Jakarta, Kamis (6 November 2025) — Ribuan buruh yang tergabung dalam Persatuan Perjuangan Buruh (PPB) di bawah naungan Kongres Aliansi Serikat Buruh Indonesia (KASBI) menggelar aksi unjuk rasa besar-besaran di depan Gedung DPR RI dan Istana Negara, Jakarta.

Dalam aksinya, para buruh menuntut kenaikan upah minimum nasional sebesar 10 persen untuk tahun 2026. Kenaikan ini dinilai sebagai angka yang realistis, mengingat melambungnya harga bahan pokok dan kebutuhan untuk menyesuaikan dengan Kebutuhan Hidup Layak (KHL).

Selain menuntut kenaikan upah, massa aksi juga mendesak pemerintah dan DPR agar segera mengesahkan Undang-Undang Ketenagakerjaan yang pro terhadap buruh, menggantikan regulasi sebelumnya yang dianggap tidak berpihak kepada pekerja.

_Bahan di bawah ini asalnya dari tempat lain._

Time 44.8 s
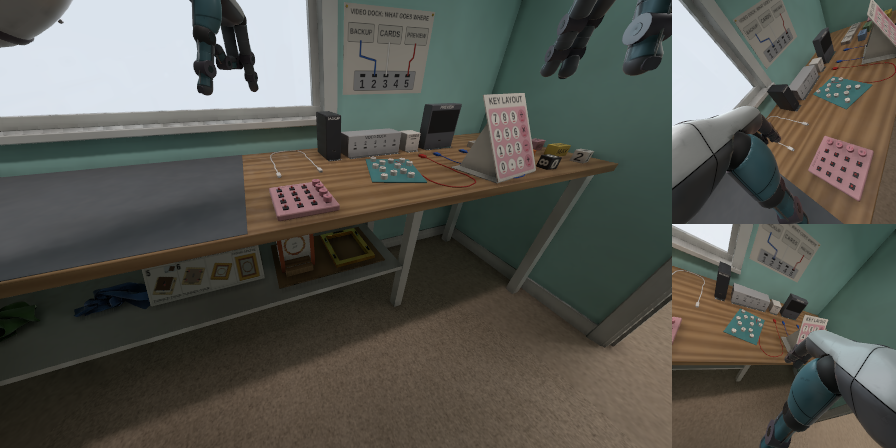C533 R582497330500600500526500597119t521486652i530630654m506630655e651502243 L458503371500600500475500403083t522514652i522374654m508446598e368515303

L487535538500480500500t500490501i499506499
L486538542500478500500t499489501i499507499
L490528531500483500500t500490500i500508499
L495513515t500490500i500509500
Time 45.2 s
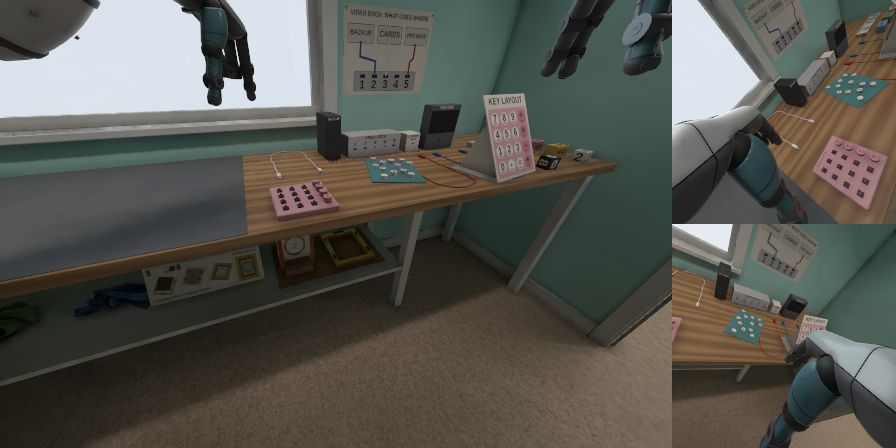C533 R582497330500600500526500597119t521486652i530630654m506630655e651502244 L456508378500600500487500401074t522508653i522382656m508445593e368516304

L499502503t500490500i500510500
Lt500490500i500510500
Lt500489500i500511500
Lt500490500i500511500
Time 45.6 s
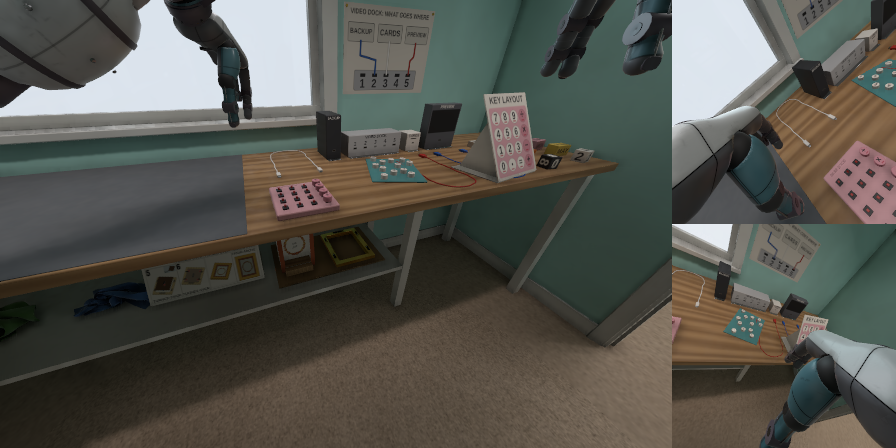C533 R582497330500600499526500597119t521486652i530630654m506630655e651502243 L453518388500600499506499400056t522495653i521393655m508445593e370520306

Sebagaimana diketahui, Undang-Undang Cipta Kerja Nomor 11 Tahun 2020 telah digantikan oleh Perppu Nomor 2 Tahun 2022, yang kemudian ditetapkan menjadi Undang-Undang Nomor 6 Tahun 2023. Perubahan tersebut dilakukan setelah Mahkamah Konstitusi (MK) menyatakan UU Cipta Kerja inkonstitusional bersyarat dan memerintahkan pembentukan undang-undang baru dengan pemilahan klaster, termasuk klaster pengupahan.

Menteri Ketenagakerjaan Yasserli menyebutkan bahwa pemerintah saat ini masih menyiapkan regulasi baru terkait formula perhitungan upah minimum tahun 2026

“Rumusan perhitungan upah minimum tahun 2026 masih dalam proses. Saat ini kita mengacu pada Peraturan Pemerintah (PP) Nomor 51 Tahun 2023, di mana sebelumnya rumus upah adalah UMP = Inflasi + (Alpha × Pertumbuhan Ekonomi). Namun, tidak menutup kemungkinan formulasinya akan berubah,” ujar Yasserli.

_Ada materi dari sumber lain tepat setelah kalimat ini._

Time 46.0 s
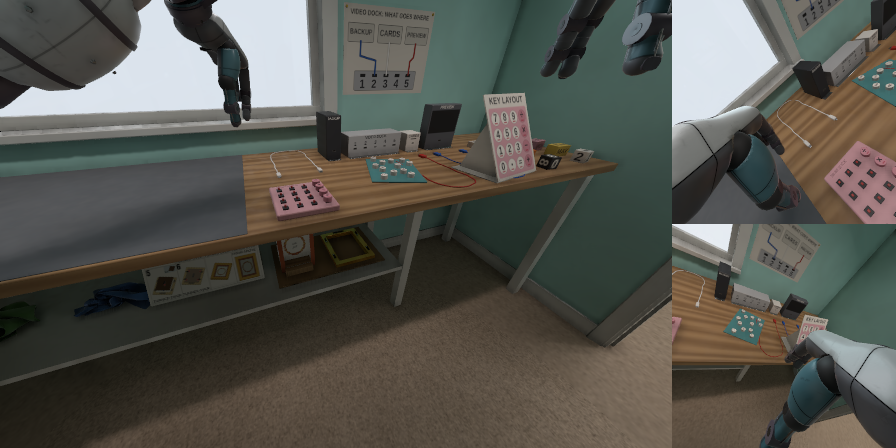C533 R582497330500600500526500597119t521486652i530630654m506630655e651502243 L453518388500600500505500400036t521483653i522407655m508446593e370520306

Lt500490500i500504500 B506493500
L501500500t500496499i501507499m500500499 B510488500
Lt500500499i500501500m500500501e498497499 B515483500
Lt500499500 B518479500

Sementara itu, Wakil Menteri Ketenagakerjaan Alfiansyah Noor menambahkan bahwa pemerintah tengah membahas formula baru pengupahan bersama federasi, konfederasi, dan serikat pekerja/serikat buruh.

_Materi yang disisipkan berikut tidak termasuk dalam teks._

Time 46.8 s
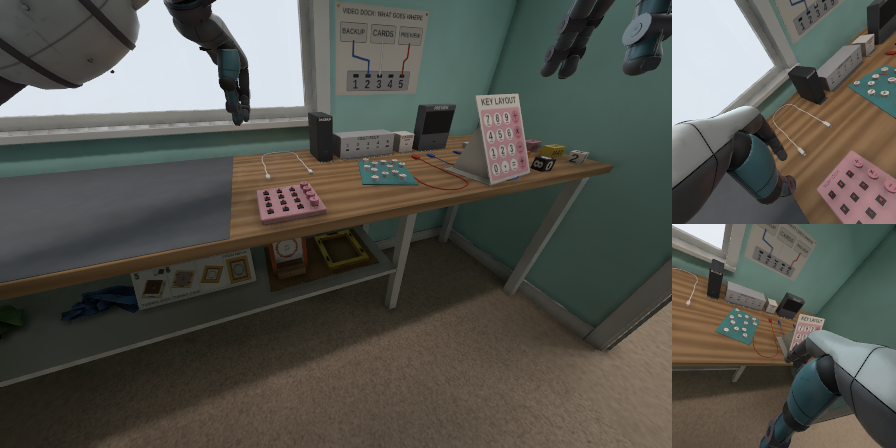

“Pemerintah sedang merancang sistem pengupahan yang lebih adaptif terhadap dinamika ekonomi nasional dan daerah, agar tetap menjaga keseimbangan antara kesejahteraan pekerja dan keberlangsungan usaha,” jelas Alfiansyah.

Ia juga menegaskan pentingnya percepatan penyusunan Perjanjian Kerja Bersama (PKB) sebagai instrumen kunci dalam membangun hubungan industrial yang harmonis.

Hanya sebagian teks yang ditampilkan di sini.